On Tue, Feb 10, 2009 at 6:36 PM, Robert Haas <robertmhaas(at)gmail(dot)com> wrote:
> On Tue, Feb 10, 2009 at 5:31 AM, Rajesh Kumar Mallah
> <mallah(dot)rajesh(at)gmail(dot)com> wrote:
>> I have a query in which two huge tables (A,B) are joined using an indexed
>> column and a search is made on tsvector on some column on B. Very limited
>> rows of B are expected to match the query on tsvector column.
>>
>> With default planner settings the query takes too long ( > 100 secs) , but
>> with hashjoin off it returns almost immediately. The question is , is
>> it is advisable to
>> tweak planner settings for specific queries in application ?
>
> The ones that start with "enable_" usually shouldn't be changed.
> They're mostly for debugging and finding problems.
>
>> The plans are as follows.
>
> It's a little hard to figure out what's gone wrong here because you've
> only included EXPLAIN ANALYZE output for one of the plans - the other
> is just regular EXPLAIN. Can you send that, along with the output of
> the following query:
>
> SELECT SUM(1) FROM trade_leads WHERE status = 'm'
>
> I'm guessing that the problem is that the selectivity estimate for
> co_name_vec @@ to_tsquery('plastic&tubes') is not very good, but I'm
> not real familiar with full text search, so I'm not sure whether
> there's anything sensible you can do about it.
>
> ...Robert
>
From: | Tom Lane <tgl(at)sss(dot)pgh(dot)pa(dot)us> |
---|---|
To: | Rajesh Kumar Mallah <mallah(dot)rajesh(at)gmail(dot)com> |
Cc: | Robert Haas <robertmhaas(at)gmail(dot)com>, pgsql-performance(at)postgresql(dot)org |
Subject: | Re: query becomes fas on 'SET enable_hashjoin TO off;' |
Date: | 2009-02-10 15:39:18 |
Message-ID: | 6927.1234280358@sss.pgh.pa.us |
Views: | Raw Message | Whole Thread | Download mbox | Resend email |
Lists: | pgsql-performance |
Rajesh Kumar Mallah <mallah(dot)rajesh(at)gmail(dot)com> writes:
> On Tue, Feb 10, 2009 at 6:36 PM, Robert Haas <robertmhaas(at)gmail(dot)com> wrote:
>> I'm guessing that the problem is that the selectivity estimate for
>> co_name_vec @@ to_tsquery('plastic&tubes') is not very good, but I'm
>> not real familiar with full text search, so I'm not sure whether
>> there's anything sensible you can do about it.

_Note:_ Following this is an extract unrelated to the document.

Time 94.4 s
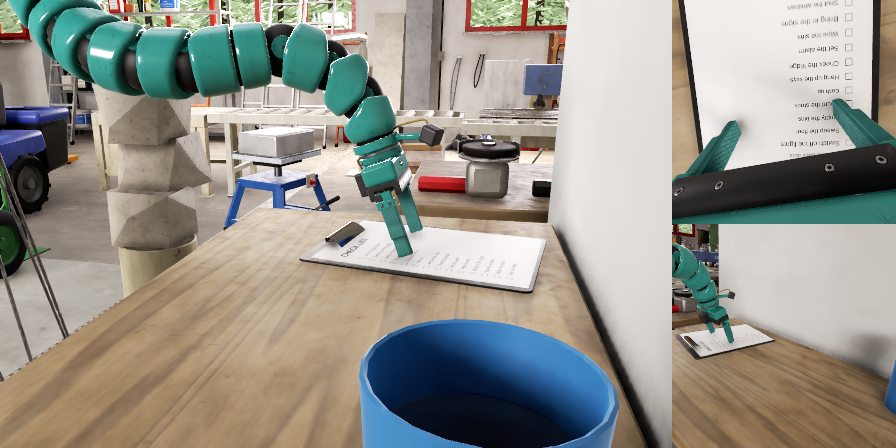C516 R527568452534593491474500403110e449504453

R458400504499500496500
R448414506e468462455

Yeah, the bad selectivity estimate seems to be the entire problem ---
if that were even slightly closer to reality the planner would've
preferred the nestloop.
I don't think there's a good solution to this in 8.3, because its
estimator for @@ is just a stub. There will be a non-toy estimator
in 8.4, fwiw.
A possibility that seems a bit less crude than turning off hashjoins
is to reduce random_page_cost, so as to bias things toward nestloop
indexscans in general.
regards, tom lane
From: | Rajesh Kumar Mallah <mallah(dot)rajesh(at)gmail(dot)com> |
---|---|
To: | Tom Lane <tgl(at)sss(dot)pgh(dot)pa(dot)us> |
Cc: | Robert Haas <robertmhaas(at)gmail(dot)com>, pgsql-performance(at)postgresql(dot)org |
Subject: | Re: query becomes fas on 'SET enable_hashjoin TO off;' |
Date: | 2009-02-10 15:52:39 |
Message-ID: | a97c77030902100752u47d16e8bx1a57f36af6abcc7d@mail.gmail.com |
Views: | Raw Message | Whole Thread | Download mbox | Resend email |
Lists: | pgsql-performance |
On Tue, Feb 10, 2009 at 9:09 PM, Tom Lane <tgl(at)sss(dot)pgh(dot)pa(dot)us> wrote:
> Rajesh Kumar Mallah <mallah(dot)rajesh(at)gmail(dot)com> writes:
>> On Tue, Feb 10, 2009 at 6:36 PM, Robert Haas <robertmhaas(at)gmail(dot)com> wrote:
>>> I'm guessing that the problem is that the selectivity estimate for
>>> co_name_vec @@ to_tsquery('plastic&tubes') is not very good, but I'm
>>> not real familiar with full text search, so I'm not sure whether
>>> there's anything sensible you can do about it.
>
> Yeah, the bad selectivity estimate seems to be the entire problem ---
> if that were even slightly closer to reality the planner would've
> preferred the nestloop.
>
> I don't think there's a good solution to this in 8.3,
this is 8.2 server at the moment.
>because its
> estimator for @@ is just a stub. There will be a non-toy estimator
> in 8.4, fwiw.
>
> A possibility that seems a bit less crude than turning off hashjoins
> is to reduce random_page_cost, so as to bias things toward nestloop
> indexscans in general.
reducing random_page_cost from 4 (default) to 3 does switch the plan
in favour of nested loop thanks for the suggestion.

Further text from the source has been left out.